Friday, May 31, 2024

Thelma T Reyna

 

PASTOR JEDIDIAH

 

“I see lives being destroyed, and I don’t know what to do….

I lay in my bed and my heart beats so heavy for the city,

that it drives me to tears.”

                                  —Jedidiah Brown*

 

 

Chosen one at the storefront church. Bodies pile in alleys and empty lots, daily death,

weekly carnage in Chicago, South Side redder and meaner than drug dealer dens.

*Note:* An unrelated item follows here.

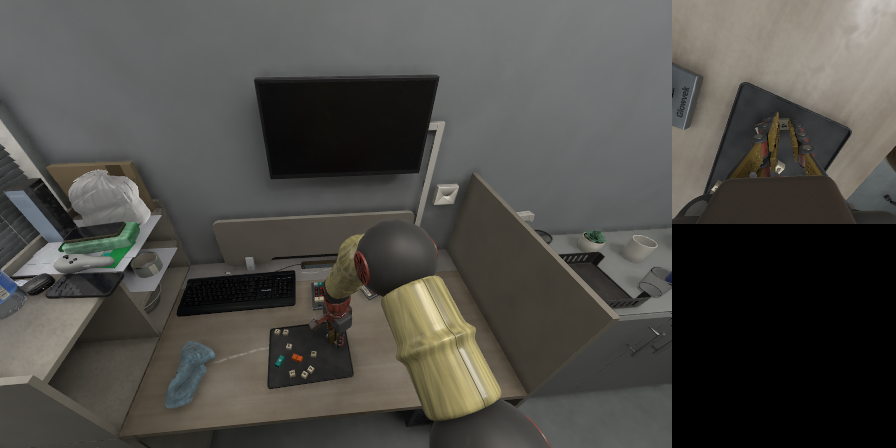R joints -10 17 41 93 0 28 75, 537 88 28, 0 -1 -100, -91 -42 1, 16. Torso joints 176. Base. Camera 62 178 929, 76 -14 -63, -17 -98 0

Your roots, Jedidiah:  hoods engraved in your brain, your soul, childhood friends, first loves and all.

 

 

Chosen one, picked when you were twig-legged, manchild with 13 years and another name,

the old woman prophet drawing you aside, sent by God to tell you—you just a poor Black kid with

Bibles—to tell you God has marked you for His work.

 

 

Like the fisher of men, you cast wide nets, swept homeless into your home, beaten mothers,

runaways with spirits long snuffed. You ministered with love more than Bibles, fed, mentored,

struggled to make them feel human again.

 

 

Chosen one who forgot to take care of yourself—

outsize dreams born of firsthand pain, warrior heart girded

to bind daily loss, to soothe armies of demons devouring your town.

When you salve wounds, quench fires and give hope to people looking for peace,

there’s not enough of you to go around.

 

 

You’ve set down the gun pressed to your temple, silenced sobs that wracked you when you

drove to the lake. We all heard you, Jedidiah, heard you clear that heavy day, heard your

heartbreak for your failures to save lives. Saw crowds ‘round your car, cops begging you,

on their knees, some sobbing. They knew you, Jedidiah, vigils on burning streets, bullhorn

and open hands.

 

 

How hard justice is to find, peace to pin down, love to spread!

How hard it is, how hard, to fight day and night,

to slice open your heart to wounds of our brothers,

to rise with the sun, day after day, when others are flat on the ground.

 

__________________________

Inspired by “So Jedidiah Brown Gave All of Himself to the City He Loved: A New Generation of

Black Leaders Confronts the Anguish of Activism,” by Ben Austen. Highline: Huffington Post, 9.28.17.

Originally published in a prior version in Thelma Reyna’s book, Reading Tea Leaves After Trump

(Golden Foothills Press: 2018).





REPLAY

 

Press your ear on the child’s chest—

he’s five and in distress—his heart

               fluttering like a wounded bird’s,

               quivering in little pearl taps you’ll barely feel.

 

               Hold his hand, just twigs chilled

               and quaking, fingers in a ball so hard,

               nails digging into flesh, so pull the little sticks

               apart so you can place his palm in yours.

 

               Look deeply in the child’s unblinking eyes,

so wide, orbs frozen, tears layered clear,

shimmering, stopped, unflowing,

the whites like ice on coal.

 

Lay your ear near his mouth and hear

his rasping breath stutter like a dying man’s,

uncurl his body from the kitchen floor

and hold him in your lap, hold him close, and warm.

 

Don’t talk to him, for he won’t hear.

Don’t raise him up, for he won’t rise.

His eyes are glued to his daddy on the rug,

the pool of red spreading dark and fast.

 

He’s starting school next week, this little boy,

and his dad took off the day to walk him there.

Uncurled, sitting in your lap, his head

tilted to his father, the child’s in distress.

 

Don’t speak to him, for he can’t hear.

Don’t stand him up, for he can’t stand.

His pencil legs quiver on yours, his silent lips

wet now because his tears unplugged themselves.

 

 

In the other corner, on the floor, the cop bawls

like a man condemned, his pistol on the chair,

his red face bobbing in his trembling hands,

as clueless now as when his holster freed his gun.

 

Tonight the screens will flash the dead man

in his uniform, and tell how he went deaf

in war, and how he saw his window break and summoned

help, and how all hell broke loose.

 

______________

Originally published in the author’s book, Reading Tea Leaves After

Trump (Golden Foothills Press: 2018).